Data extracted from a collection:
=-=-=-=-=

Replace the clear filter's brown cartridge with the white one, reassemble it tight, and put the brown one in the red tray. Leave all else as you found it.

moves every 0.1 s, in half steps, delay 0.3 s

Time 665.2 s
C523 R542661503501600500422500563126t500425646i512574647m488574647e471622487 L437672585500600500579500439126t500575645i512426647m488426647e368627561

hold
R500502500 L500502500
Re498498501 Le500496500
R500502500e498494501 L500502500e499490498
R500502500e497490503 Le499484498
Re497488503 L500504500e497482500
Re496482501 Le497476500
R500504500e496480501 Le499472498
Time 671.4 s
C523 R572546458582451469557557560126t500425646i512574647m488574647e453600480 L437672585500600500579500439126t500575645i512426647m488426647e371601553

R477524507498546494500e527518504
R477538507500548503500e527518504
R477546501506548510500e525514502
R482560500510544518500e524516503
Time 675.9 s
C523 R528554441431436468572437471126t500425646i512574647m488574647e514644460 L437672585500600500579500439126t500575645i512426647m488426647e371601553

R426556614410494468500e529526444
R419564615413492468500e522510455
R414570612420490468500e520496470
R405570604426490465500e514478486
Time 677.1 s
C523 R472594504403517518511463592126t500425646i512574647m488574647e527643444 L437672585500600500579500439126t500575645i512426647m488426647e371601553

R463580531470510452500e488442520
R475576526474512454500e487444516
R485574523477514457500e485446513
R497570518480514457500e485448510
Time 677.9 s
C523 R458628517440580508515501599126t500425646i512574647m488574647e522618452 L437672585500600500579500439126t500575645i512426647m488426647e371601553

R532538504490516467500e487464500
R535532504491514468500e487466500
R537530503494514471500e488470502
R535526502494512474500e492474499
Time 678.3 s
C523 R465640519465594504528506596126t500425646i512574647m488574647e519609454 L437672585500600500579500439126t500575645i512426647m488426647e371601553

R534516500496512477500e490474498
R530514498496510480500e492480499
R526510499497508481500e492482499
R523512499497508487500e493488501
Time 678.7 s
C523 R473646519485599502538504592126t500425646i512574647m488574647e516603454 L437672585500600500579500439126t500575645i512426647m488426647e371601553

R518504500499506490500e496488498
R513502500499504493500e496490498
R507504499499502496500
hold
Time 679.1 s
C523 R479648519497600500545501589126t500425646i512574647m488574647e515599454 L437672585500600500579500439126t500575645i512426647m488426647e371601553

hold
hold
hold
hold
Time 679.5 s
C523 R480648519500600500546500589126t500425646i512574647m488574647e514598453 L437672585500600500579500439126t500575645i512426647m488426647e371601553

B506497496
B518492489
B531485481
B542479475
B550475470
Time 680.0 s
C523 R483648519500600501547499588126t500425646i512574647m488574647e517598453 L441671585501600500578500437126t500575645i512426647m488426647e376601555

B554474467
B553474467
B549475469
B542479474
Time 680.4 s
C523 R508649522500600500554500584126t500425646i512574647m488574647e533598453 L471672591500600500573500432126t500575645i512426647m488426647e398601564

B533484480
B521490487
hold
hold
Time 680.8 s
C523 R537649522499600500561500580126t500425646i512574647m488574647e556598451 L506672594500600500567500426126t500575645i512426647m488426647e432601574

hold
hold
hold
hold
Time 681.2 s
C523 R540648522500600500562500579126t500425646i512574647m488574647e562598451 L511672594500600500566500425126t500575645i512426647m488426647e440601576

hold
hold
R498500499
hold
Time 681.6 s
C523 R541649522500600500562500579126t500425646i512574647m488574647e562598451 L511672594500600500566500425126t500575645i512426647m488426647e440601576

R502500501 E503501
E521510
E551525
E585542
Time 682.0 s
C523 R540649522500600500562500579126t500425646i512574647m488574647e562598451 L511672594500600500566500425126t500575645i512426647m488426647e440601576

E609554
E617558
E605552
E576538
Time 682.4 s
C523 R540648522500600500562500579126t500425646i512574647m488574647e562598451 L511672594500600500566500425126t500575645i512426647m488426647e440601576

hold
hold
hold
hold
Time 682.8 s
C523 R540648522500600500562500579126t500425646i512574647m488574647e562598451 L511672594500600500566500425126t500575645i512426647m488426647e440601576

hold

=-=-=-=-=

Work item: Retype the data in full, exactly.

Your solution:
Replace the clear filter's brown cartridge with the white one, reassemble it tight, and put the brown one in the red tray. Leave all else as you found it.

moves every 0.1 s, in half steps, delay 0.3 s

Time 665.2 s
C523 R542661503501600500422500563126t500425646i512574647m488574647e471622487 L437672585500600500579500439126t500575645i512426647m488426647e368627561

hold
R500502500 L500502500
Re498498501 Le500496500
R500502500e498494501 L500502500e499490498
R500502500e497490503 Le499484498
Re497488503 L500504500e497482500
Re496482501 Le497476500
R500504500e496480501 Le499472498
Time 671.4 s
C523 R572546458582451469557557560126t500425646i512574647m488574647e453600480 L437672585500600500579500439126t500575645i512426647m488426647e371601553

R477524507498546494500e527518504
R477538507500548503500e527518504
R477546501506548510500e525514502
R482560500510544518500e524516503
Time 675.9 s
C523 R528554441431436468572437471126t500425646i512574647m488574647e514644460 L437672585500600500579500439126t500575645i512426647m488426647e371601553

R426556614410494468500e529526444
R419564615413492468500e522510455
R414570612420490468500e520496470
R405570604426490465500e514478486
Time 677.1 s
C523 R472594504403517518511463592126t500425646i512574647m488574647e527643444 L437672585500600500579500439126t500575645i512426647m488426647e371601553

R463580531470510452500e488442520
R475576526474512454500e487444516
R485574523477514457500e485446513
R497570518480514457500e485448510
Time 677.9 s
C523 R458628517440580508515501599126t500425646i512574647m488574647e522618452 L437672585500600500579500439126t500575645i512426647m488426647e371601553

R532538504490516467500e487464500
R535532504491514468500e487466500
R537530503494514471500e488470502
R535526502494512474500e492474499
Time 678.3 s
C523 R465640519465594504528506596126t500425646i512574647m488574647e519609454 L437672585500600500579500439126t500575645i512426647m488426647e371601553

R534516500496512477500e490474498
R530514498496510480500e492480499
R526510499497508481500e492482499
R523512499497508487500e493488501
Time 678.7 s
C523 R473646519485599502538504592126t500425646i512574647m488574647e516603454 L437672585500600500579500439126t500575645i512426647m488426647e371601553

R518504500499506490500e496488498
R513502500499504493500e496490498
R507504499499502496500
hold
Time 679.1 s
C523 R479648519497600500545501589126t500425646i512574647m488574647e515599454 L437672585500600500579500439126t500575645i512426647m488426647e371601553

hold
hold
hold
hold
Time 679.5 s
C523 R480648519500600500546500589126t500425646i512574647m488574647e514598453 L437672585500600500579500439126t500575645i512426647m488426647e371601553

B506497496
B518492489
B531485481
B542479475
B550475470
Time 680.0 s
C523 R483648519500600501547499588126t500425646i512574647m488574647e517598453 L441671585501600500578500437126t500575645i512426647m488426647e376601555

B554474467
B553474467
B549475469
B542479474
Time 680.4 s
C523 R508649522500600500554500584126t500425646i512574647m488574647e533598453 L471672591500600500573500432126t500575645i512426647m488426647e398601564

B533484480
B521490487
hold
hold
Time 680.8 s
C523 R537649522499600500561500580126t500425646i512574647m488574647e556598451 L506672594500600500567500426126t500575645i512426647m488426647e432601574

hold
hold
hold
hold
Time 681.2 s
C523 R540648522500600500562500579126t500425646i512574647m488574647e562598451 L511672594500600500566500425126t500575645i512426647m488426647e440601576

hold
hold
R498500499
hold
Time 681.6 s
C523 R541649522500600500562500579126t500425646i512574647m488574647e562598451 L511672594500600500566500425126t500575645i512426647m488426647e440601576

R502500501 E503501
E521510
E551525
E585542
Time 682.0 s
C523 R540649522500600500562500579126t500425646i512574647m488574647e562598451 L511672594500600500566500425126t500575645i512426647m488426647e440601576

E609554
E617558
E605552
E576538
Time 682.4 s
C523 R540648522500600500562500579126t500425646i512574647m488574647e562598451 L511672594500600500566500425126t500575645i512426647m488426647e440601576

hold
hold
hold
hold
Time 682.8 s
C523 R540648522500600500562500579126t500425646i512574647m488574647e562598451 L511672594500600500566500425126t500575645i512426647m488426647e440601576

hold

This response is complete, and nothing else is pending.